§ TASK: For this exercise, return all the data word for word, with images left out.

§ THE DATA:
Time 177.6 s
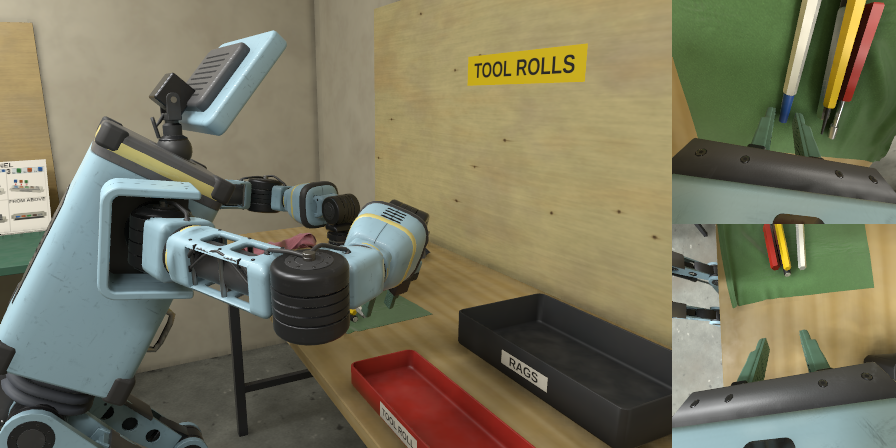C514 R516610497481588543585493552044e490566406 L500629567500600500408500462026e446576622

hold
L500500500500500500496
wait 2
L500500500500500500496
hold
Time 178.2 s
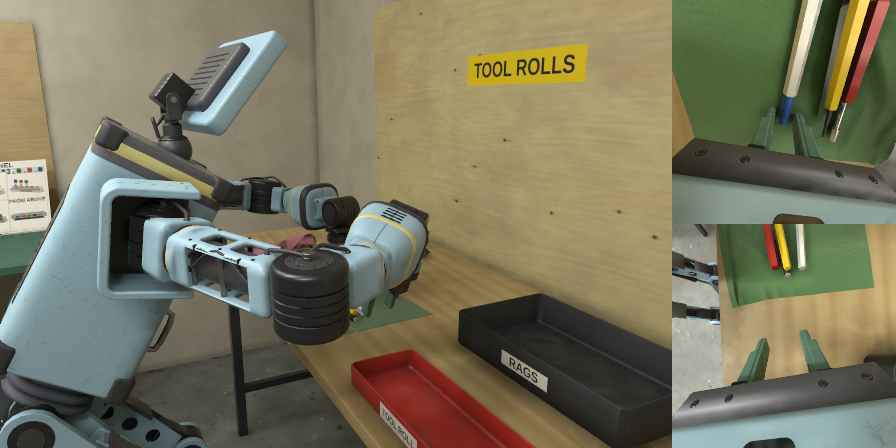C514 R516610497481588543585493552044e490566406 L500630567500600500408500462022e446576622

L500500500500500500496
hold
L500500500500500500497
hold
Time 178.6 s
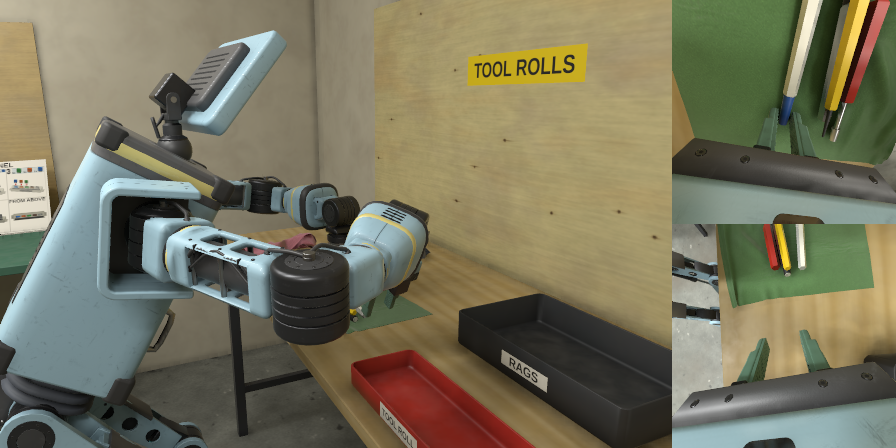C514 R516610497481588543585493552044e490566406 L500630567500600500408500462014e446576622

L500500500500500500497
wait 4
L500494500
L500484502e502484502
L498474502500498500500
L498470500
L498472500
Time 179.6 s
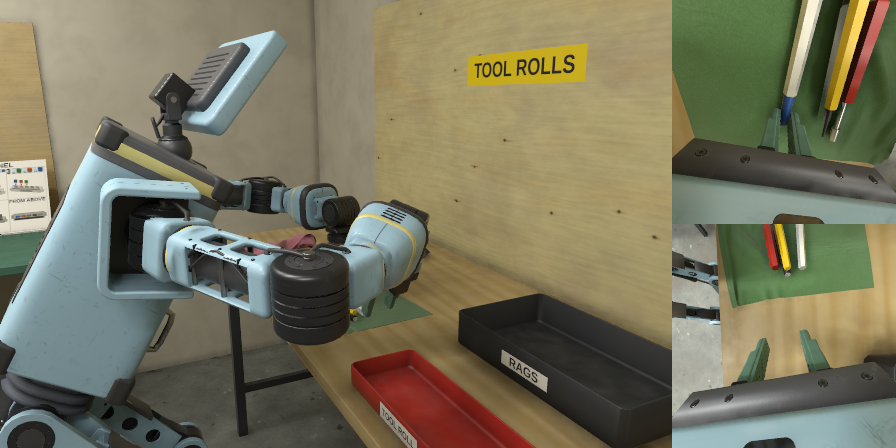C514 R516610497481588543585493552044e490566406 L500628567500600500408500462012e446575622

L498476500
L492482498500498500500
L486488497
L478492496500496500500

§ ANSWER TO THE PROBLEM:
Time 177.6 s
C514 R516610497481588543585493552044e490566406 L500629567500600500408500462026e446576622

hold
L500500500500500500496
wait 2
L500500500500500500496
hold
Time 178.2 s
C514 R516610497481588543585493552044e490566406 L500630567500600500408500462022e446576622

L500500500500500500496
hold
L500500500500500500497
hold
Time 178.6 s
C514 R516610497481588543585493552044e490566406 L500630567500600500408500462014e446576622

L500500500500500500497
wait 4
L500494500
L500484502e502484502
L498474502500498500500
L498470500
L498472500
Time 179.6 s
C514 R516610497481588543585493552044e490566406 L500628567500600500408500462012e446575622

L498476500
L492482498500498500500
L486488497
L478492496500496500500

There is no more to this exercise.